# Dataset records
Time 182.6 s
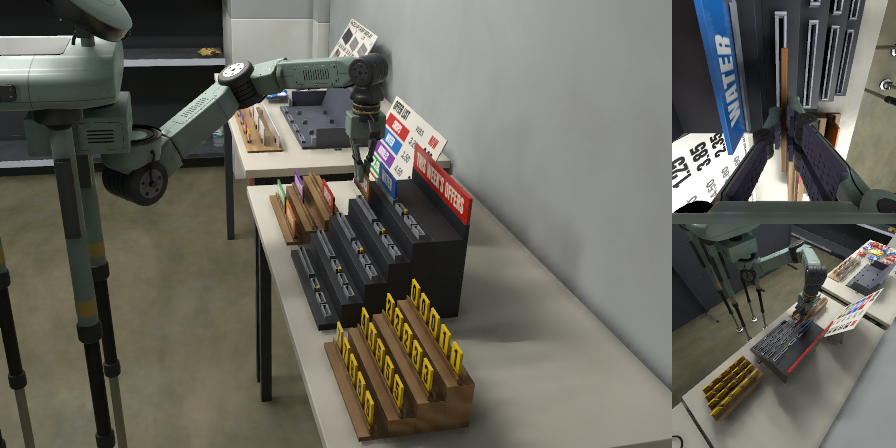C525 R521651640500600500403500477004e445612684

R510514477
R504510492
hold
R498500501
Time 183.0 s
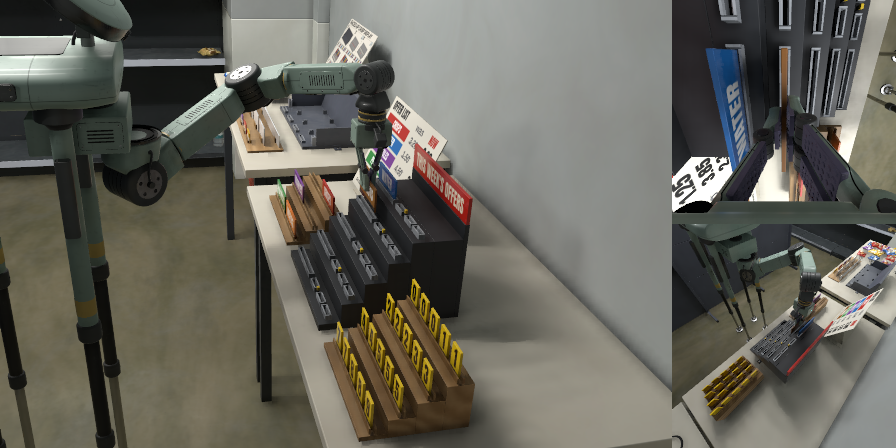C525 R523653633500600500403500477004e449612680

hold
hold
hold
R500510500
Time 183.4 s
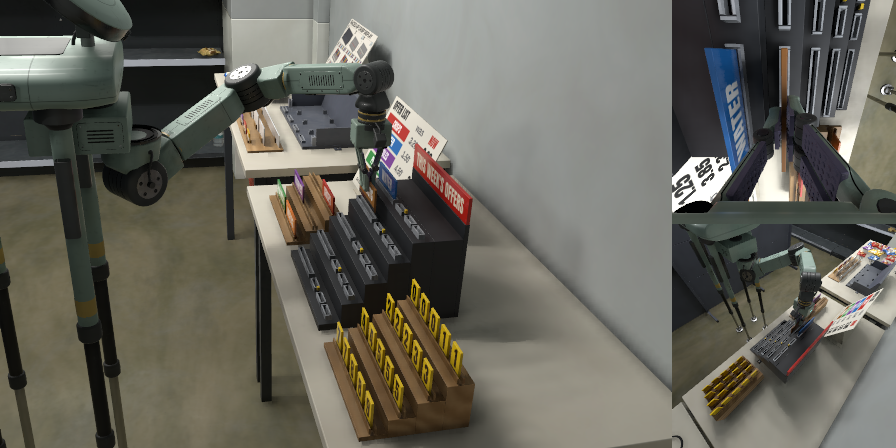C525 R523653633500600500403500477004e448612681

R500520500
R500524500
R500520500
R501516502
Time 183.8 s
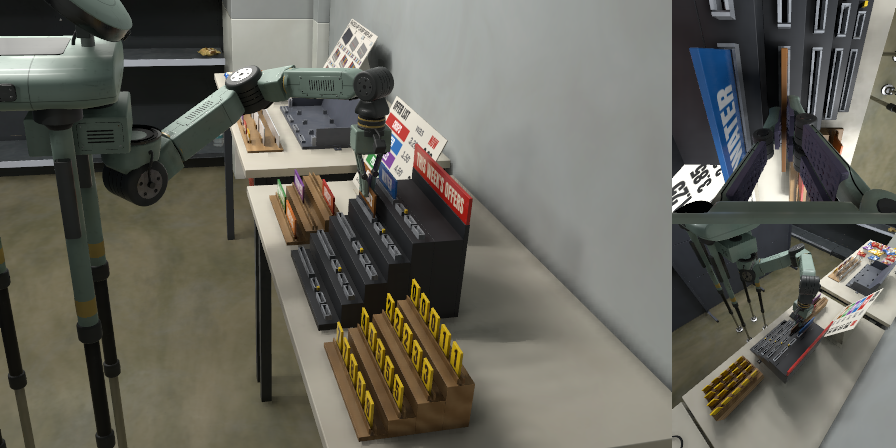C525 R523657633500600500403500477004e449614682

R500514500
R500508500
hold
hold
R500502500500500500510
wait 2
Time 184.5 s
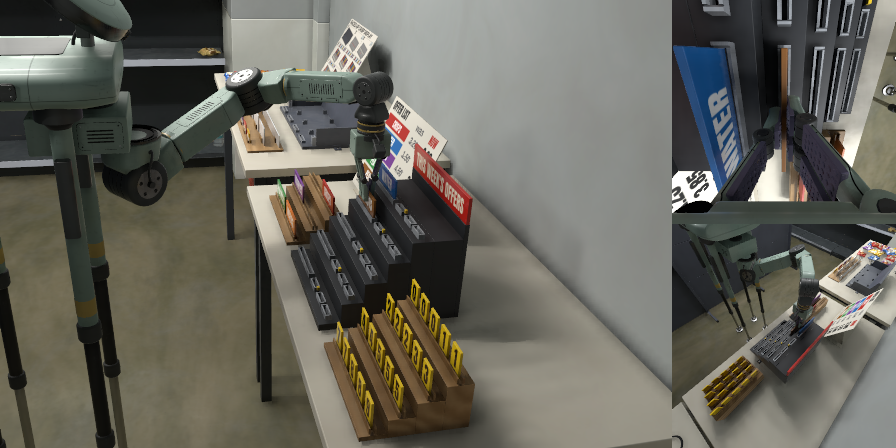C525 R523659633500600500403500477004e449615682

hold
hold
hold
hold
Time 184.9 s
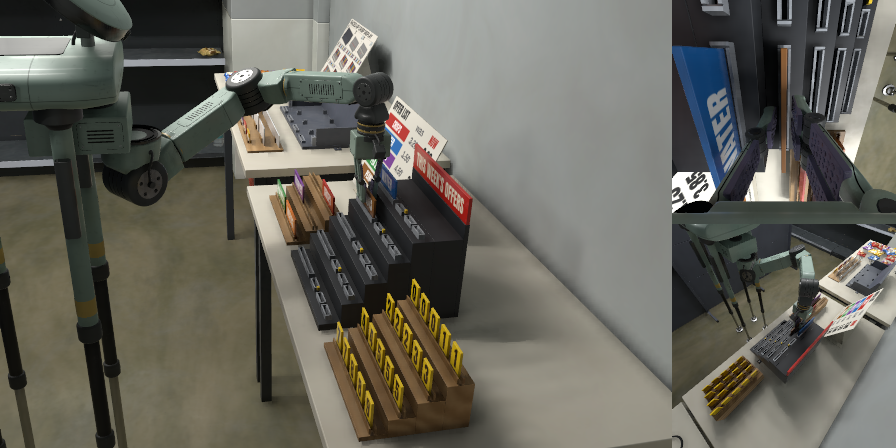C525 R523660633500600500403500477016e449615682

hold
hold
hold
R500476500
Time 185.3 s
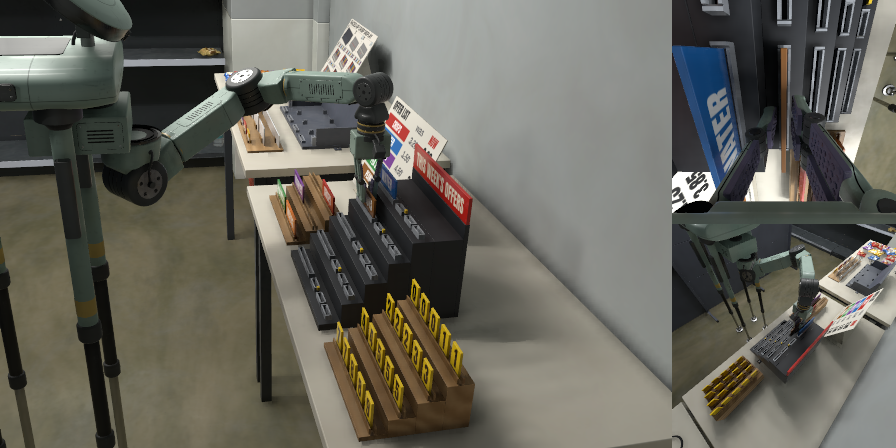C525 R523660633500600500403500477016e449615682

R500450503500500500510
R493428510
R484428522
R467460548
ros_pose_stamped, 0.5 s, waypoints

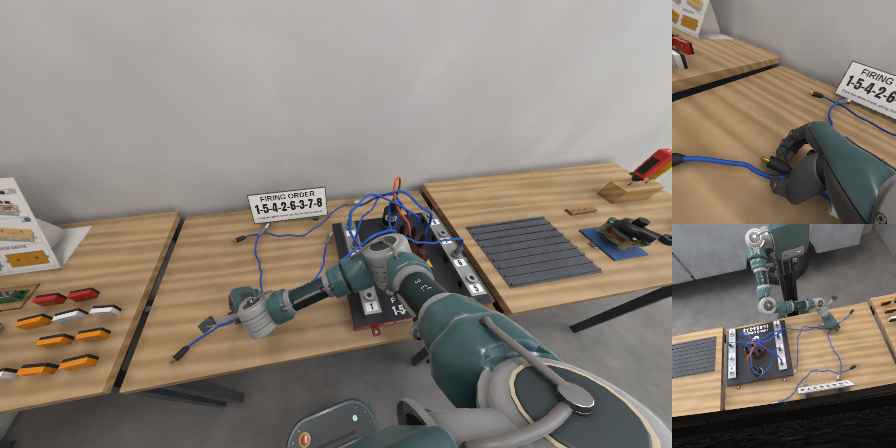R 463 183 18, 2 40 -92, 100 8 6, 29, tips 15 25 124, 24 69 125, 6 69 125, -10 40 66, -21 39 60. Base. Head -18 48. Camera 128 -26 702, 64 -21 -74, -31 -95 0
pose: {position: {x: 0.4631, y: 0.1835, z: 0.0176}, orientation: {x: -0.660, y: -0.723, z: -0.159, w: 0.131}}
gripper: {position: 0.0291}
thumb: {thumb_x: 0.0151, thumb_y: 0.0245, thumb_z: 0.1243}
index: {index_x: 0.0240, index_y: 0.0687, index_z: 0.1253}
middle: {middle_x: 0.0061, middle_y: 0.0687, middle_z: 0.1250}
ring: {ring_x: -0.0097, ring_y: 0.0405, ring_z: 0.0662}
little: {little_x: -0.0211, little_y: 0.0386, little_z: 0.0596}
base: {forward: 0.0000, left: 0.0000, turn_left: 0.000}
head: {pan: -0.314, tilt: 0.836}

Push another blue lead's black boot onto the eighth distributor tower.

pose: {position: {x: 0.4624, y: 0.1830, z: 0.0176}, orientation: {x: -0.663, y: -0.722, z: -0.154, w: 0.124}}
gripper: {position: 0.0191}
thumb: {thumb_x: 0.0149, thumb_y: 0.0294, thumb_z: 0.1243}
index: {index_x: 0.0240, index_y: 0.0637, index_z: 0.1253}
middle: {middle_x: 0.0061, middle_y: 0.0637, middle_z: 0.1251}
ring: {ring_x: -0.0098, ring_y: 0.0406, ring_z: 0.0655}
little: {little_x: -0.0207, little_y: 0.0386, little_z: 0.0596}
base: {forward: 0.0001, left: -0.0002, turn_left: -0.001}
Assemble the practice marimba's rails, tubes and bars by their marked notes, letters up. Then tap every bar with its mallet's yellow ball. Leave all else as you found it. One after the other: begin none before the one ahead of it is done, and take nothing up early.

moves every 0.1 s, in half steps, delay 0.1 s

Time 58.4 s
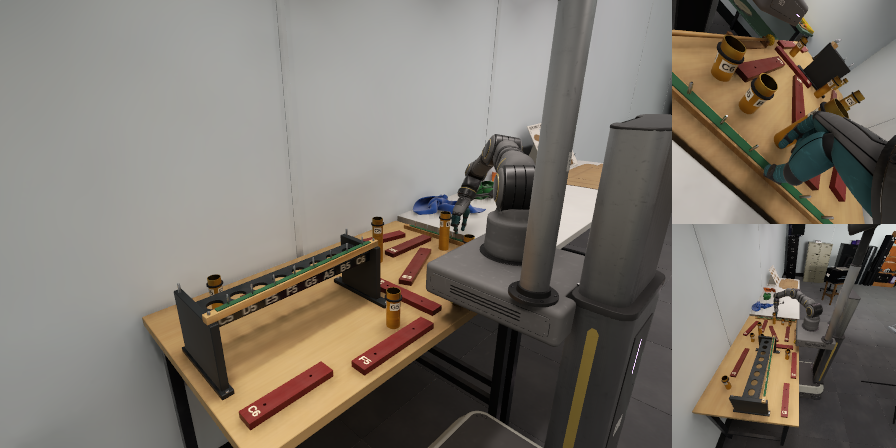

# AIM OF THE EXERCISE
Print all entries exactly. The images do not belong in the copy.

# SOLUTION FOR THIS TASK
Time 182.6 s
C525 R521651640500600500403500477004e445612684

R510514477
R504510492
hold
R498500501
Time 183.0 s
C525 R523653633500600500403500477004e449612680

hold
hold
hold
R500510500
Time 183.4 s
C525 R523653633500600500403500477004e448612681

R500520500
R500524500
R500520500
R501516502
Time 183.8 s
C525 R523657633500600500403500477004e449614682

R500514500
R500508500
hold
hold
R500502500500500500510
wait 2
Time 184.5 s
C525 R523659633500600500403500477004e449615682

hold
hold
hold
hold
Time 184.9 s
C525 R523660633500600500403500477016e449615682

hold
hold
hold
R500476500
Time 185.3 s
C525 R523660633500600500403500477016e449615682

R500450503500500500510
R493428510
R484428522
R467460548
ros_pose_stamped, 0.5 s, waypoints

R 463 183 18, 2 40 -92, 100 8 6, 29, tips 15 25 124, 24 69 125, 6 69 125, -10 40 66, -21 39 60. Base. Head -18 48. Camera 128 -26 702, 64 -21 -74, -31 -95 0
pose: {position: {x: 0.4631, y: 0.1835, z: 0.0176}, orientation: {x: -0.660, y: -0.723, z: -0.159, w: 0.131}}
gripper: {position: 0.0291}
thumb: {thumb_x: 0.0151, thumb_y: 0.0245, thumb_z: 0.1243}
index: {index_x: 0.0240, index_y: 0.0687, index_z: 0.1253}
middle: {middle_x: 0.0061, middle_y: 0.0687, middle_z: 0.1250}
ring: {ring_x: -0.0097, ring_y: 0.0405, ring_z: 0.0662}
little: {little_x: -0.0211, little_y: 0.0386, little_z: 0.0596}
base: {forward: 0.0000, left: 0.0000, turn_left: 0.000}
head: {pan: -0.314, tilt: 0.836}

Push another blue lead's black boot onto the eighth distributor tower.

pose: {position: {x: 0.4624, y: 0.1830, z: 0.0176}, orientation: {x: -0.663, y: -0.722, z: -0.154, w: 0.124}}
gripper: {position: 0.0191}
thumb: {thumb_x: 0.0149, thumb_y: 0.0294, thumb_z: 0.1243}
index: {index_x: 0.0240, index_y: 0.0637, index_z: 0.1253}
middle: {middle_x: 0.0061, middle_y: 0.0637, middle_z: 0.1251}
ring: {ring_x: -0.0098, ring_y: 0.0406, ring_z: 0.0655}
little: {little_x: -0.0207, little_y: 0.0386, little_z: 0.0596}
base: {forward: 0.0001, left: -0.0002, turn_left: -0.001}
Assemble the practice marimba's rails, tubes and bars by their marked notes, letters up. Then tap every bar with its mallet's yellow ball. Leave all else as you found it. One after the other: begin none before the one ahead of it is done, and take nothing up early.

moves every 0.1 s, in half steps, delay 0.1 s

Time 58.4 s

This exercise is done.